Many pharmaceutical industries are manufacturing these two drugs as a combinational dosage form or a kit of both the drugs for the effectiveness of medical termination of pregnancy.

 

A thorough literature survey reveals that there were reported some analytical methods which include a radio chromatographic assay for misoprostol with iloprost⁶, a HPLC-UV method with solid-phase microextraction7, A HPLC, HPLC-RIA and HPLC using norethisterone internal standard methods   for mifepristone in human plasma^8-10, a HPLC method for mifepristone in wild canid serum¹¹ ,  a supercritical fluid extraction –liquid chromatography method¹², a LC-MS method for misoprostol in human plasma¹³, a GC-MS¹⁴ method to determine misoprostol human breast milk       and a HPLC method to determine stability and recovery of carboprost and misoprostol  in infuision preparations¹⁵

 

EXPERIMENTAL DETAILS:

Materials and methods:

A Systronics Double beam UV- visible spectrophotometer 2203 with 1 cm matched quartz cells was used for all spectral and absorbance measurements. All the chemicals and reagents used were of analytical grade and solutions were prepared in double distilled water. Mifepristone pure material is a gift sample of Hetero Pharmaceutical industries ltd Hyderabad and misoprostol is a gift sample of Sun Pharma ltd., the commercial formulations (tablets) of these drugs in their combination were procured from the local market.

 

RECOMMENDED PROCEDURE:

Method-I, Simultaneous Equation Method^16-17 (Vierodt’s Method):

Standard stock solutions containing 100µg/ml of mifepristone and 100µg/ml of misoprostol were prepared in ethanol in separate volumetric flasks. From both the stock solutions, different concentrations of 4, 8,12,16,20 and 24 µg/ml were prepared in ethanol and the absorbances were recorded at 304nm and 257.6nm for mifepristone and misoprostol respectively. The absorptivities(A1%,1cm) of both the drugs at their respective  wavelengths were calculated. Similarly recorded the absorbances of the sample solution (formulation) containing both the drugs  at the two above specified wavelengths. The absorbances of mixture and absorptivities of the standard solutions at their wavelengths were substituted in the following equations to obtain the concentration of individual drugs present in the mixture.

            A₂. ay₁ – A₁. ay₂

C_X=    -------------------------

             ax₂.ay₁– ax₁.ay₂

 

            A₁. ax_{2 –} A₂. ax₁

C_Y=    -------------------------

          ax₂.ay₁ – ax₁.ay₂

Where

A1, A2 are the absorbance of the mixture at λ_1(304nm) and λ_2(257.6nm)

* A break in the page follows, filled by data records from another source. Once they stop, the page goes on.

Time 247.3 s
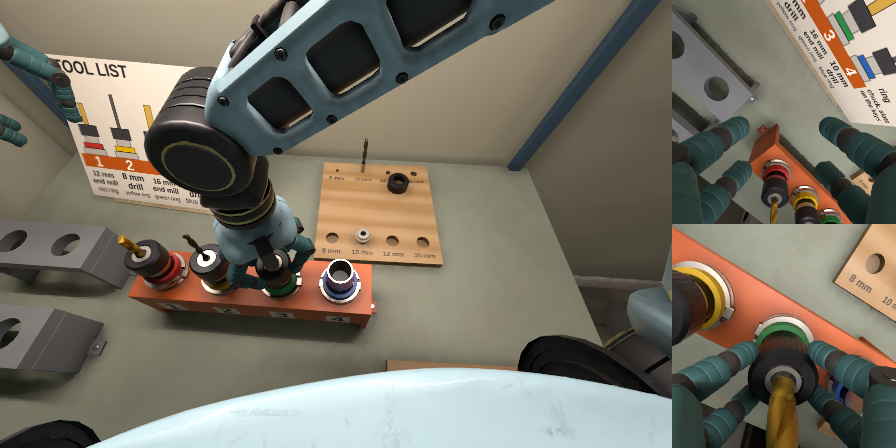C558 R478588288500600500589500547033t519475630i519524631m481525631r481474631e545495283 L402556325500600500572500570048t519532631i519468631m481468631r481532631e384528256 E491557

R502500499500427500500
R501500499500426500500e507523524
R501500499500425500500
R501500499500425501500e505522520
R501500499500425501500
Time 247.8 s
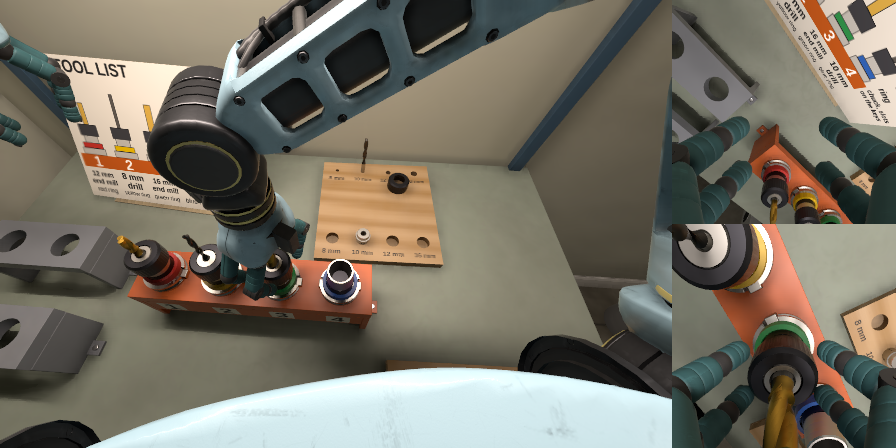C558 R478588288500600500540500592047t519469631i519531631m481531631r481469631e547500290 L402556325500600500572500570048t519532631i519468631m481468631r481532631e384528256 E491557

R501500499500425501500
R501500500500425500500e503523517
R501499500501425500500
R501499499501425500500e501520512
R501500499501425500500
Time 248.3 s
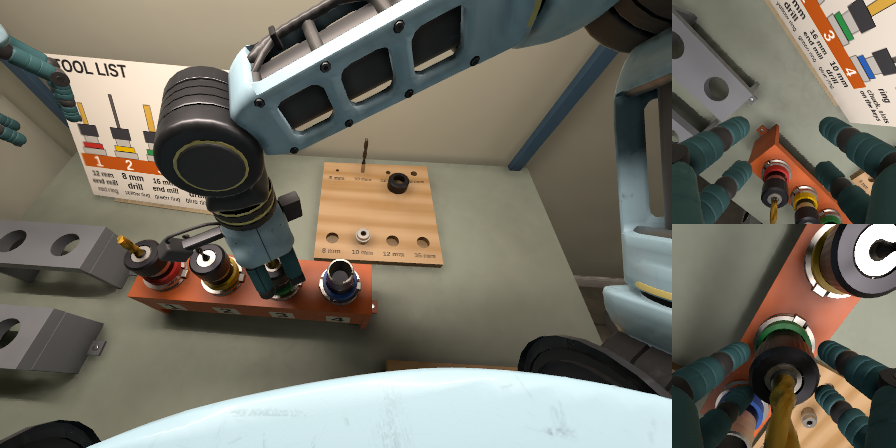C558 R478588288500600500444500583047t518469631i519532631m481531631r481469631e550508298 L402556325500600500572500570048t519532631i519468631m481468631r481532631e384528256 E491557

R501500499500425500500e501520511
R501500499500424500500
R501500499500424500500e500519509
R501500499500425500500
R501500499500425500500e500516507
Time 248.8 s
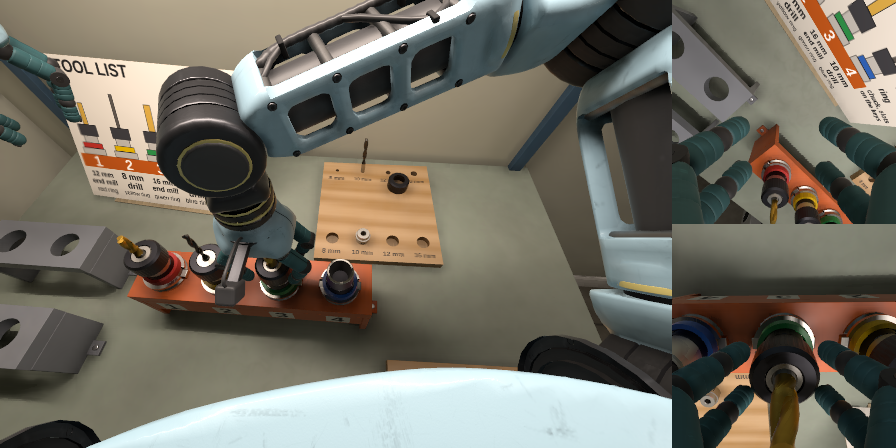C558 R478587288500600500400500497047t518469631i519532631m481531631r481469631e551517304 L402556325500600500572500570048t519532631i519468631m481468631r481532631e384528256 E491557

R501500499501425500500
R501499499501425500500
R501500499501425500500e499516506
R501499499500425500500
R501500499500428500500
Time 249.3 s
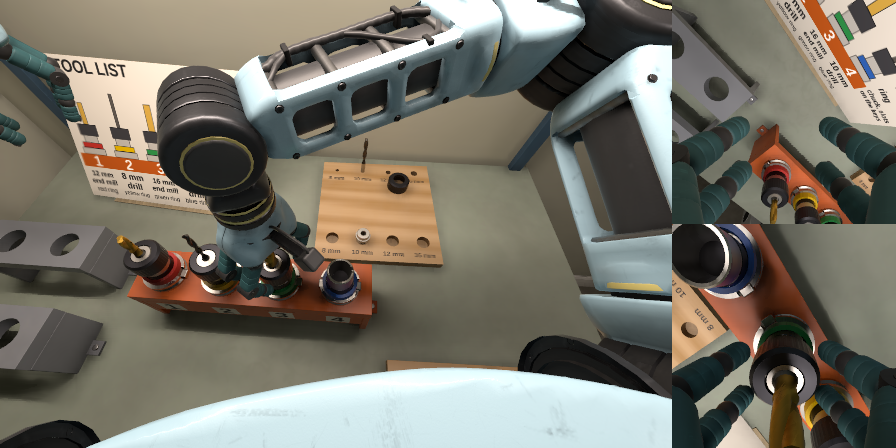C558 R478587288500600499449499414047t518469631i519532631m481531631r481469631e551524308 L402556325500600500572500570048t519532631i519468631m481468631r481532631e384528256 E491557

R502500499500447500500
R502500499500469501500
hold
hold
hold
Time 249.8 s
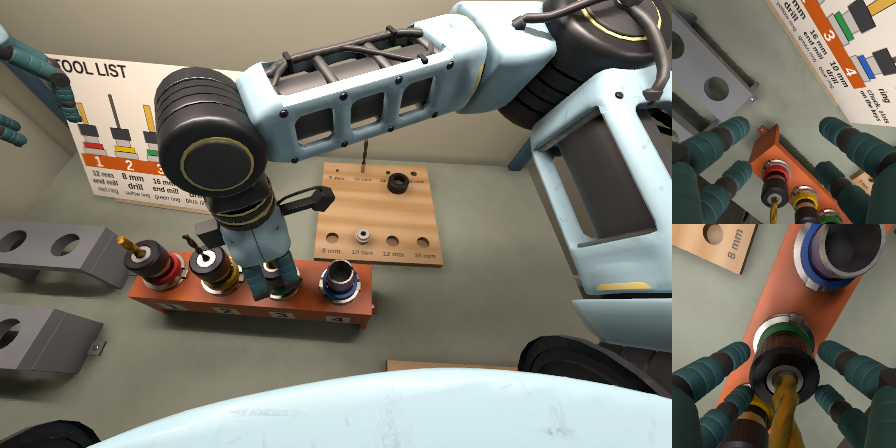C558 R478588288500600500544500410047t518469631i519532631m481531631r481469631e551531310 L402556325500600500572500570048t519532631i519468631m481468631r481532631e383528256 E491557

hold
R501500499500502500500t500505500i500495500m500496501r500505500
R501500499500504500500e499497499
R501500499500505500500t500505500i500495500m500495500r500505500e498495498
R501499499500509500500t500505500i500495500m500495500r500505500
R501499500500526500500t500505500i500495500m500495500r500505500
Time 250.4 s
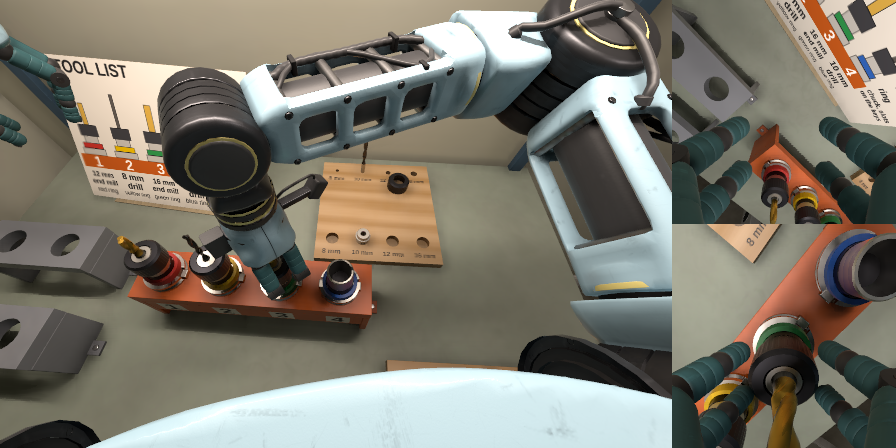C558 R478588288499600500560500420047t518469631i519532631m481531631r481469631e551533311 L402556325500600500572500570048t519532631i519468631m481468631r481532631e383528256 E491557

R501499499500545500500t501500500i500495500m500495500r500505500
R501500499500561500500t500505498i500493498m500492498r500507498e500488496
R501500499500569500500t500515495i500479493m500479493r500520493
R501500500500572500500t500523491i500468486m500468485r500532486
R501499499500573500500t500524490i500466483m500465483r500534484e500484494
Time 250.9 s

ax₁ and  ax₂ are the absorptivities of mifepristone at λ_1(304nm) and λ_2(257.6nm)

ay₁ and ay₂ are the absorptivities of misoprostol  at λ_1(304nm) and λ_2(257.6nm)

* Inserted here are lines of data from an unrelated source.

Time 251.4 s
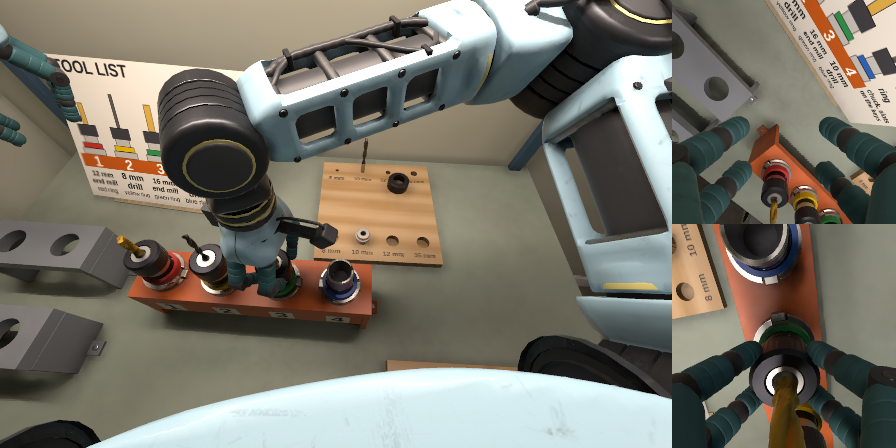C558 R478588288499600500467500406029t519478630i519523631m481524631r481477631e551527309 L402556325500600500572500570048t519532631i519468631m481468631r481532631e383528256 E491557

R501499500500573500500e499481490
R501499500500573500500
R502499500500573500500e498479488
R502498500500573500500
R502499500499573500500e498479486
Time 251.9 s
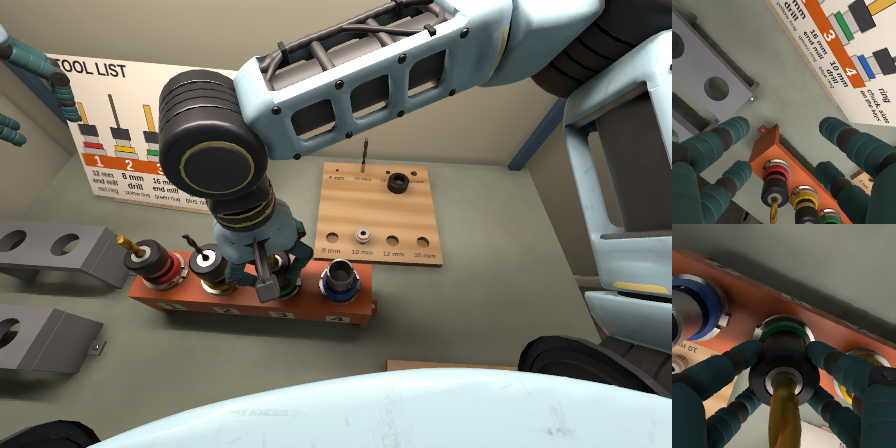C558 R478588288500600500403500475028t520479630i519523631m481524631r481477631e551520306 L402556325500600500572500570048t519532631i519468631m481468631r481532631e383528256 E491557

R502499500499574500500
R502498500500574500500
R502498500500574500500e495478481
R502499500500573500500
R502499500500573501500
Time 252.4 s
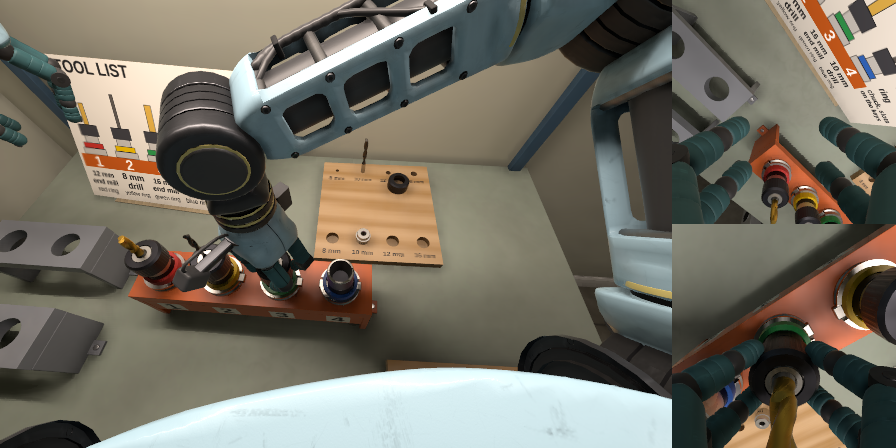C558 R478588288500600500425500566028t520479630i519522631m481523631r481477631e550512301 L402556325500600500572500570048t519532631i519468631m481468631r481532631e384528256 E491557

C_X and C_Y are the concentrations (g/100ml) of mifepristone and misoprostol

 

Method-II, Absorbance Ratio Method^18,19:

Standard stock solutions containing 100µg/ml of mifepristone and 100µg/ml of misoprostol were prepared in ethanol in separate volumetric flasks. from the overlain spectra of the two drugs, two wavelengths were selected i.e. 264nm (isoabsorptive point for two drugs) and 304nm (absorption maximum of mifepristone). From both the stock solutions, different concentrations of 4, 8,12,16,20 and 24 µg/ml were prepared in ethanol and the absorbances were recorded at selected wavelengths. The absorptivities(A1%,1cm) of both the drugs at their respective  wavelengths were calculated. Similarly recorded the absorbance of the sample solution (formulation) containing both the drugs at the two above specified wavelengths. The absorbance of mixture and absorptivities of the standard solutions at their wavelengths were substituted in the following equations to obtain the concentration of individual drugs present in the mixture.

 

              Q_M – Q_Y

C_X =    -------------- (A₁/ax₁)

              Q_X– Q_Y

 

             Q_M – Q_X

C_Y =    -------------- (A₁/ay₁)

             Q_X– Q_Y

Where,

C_X and C_Y are the concentrations (g/100ml) of mifepristone and misoprostol

A₁= Absorbance of sample at isoabsorption point (264nm)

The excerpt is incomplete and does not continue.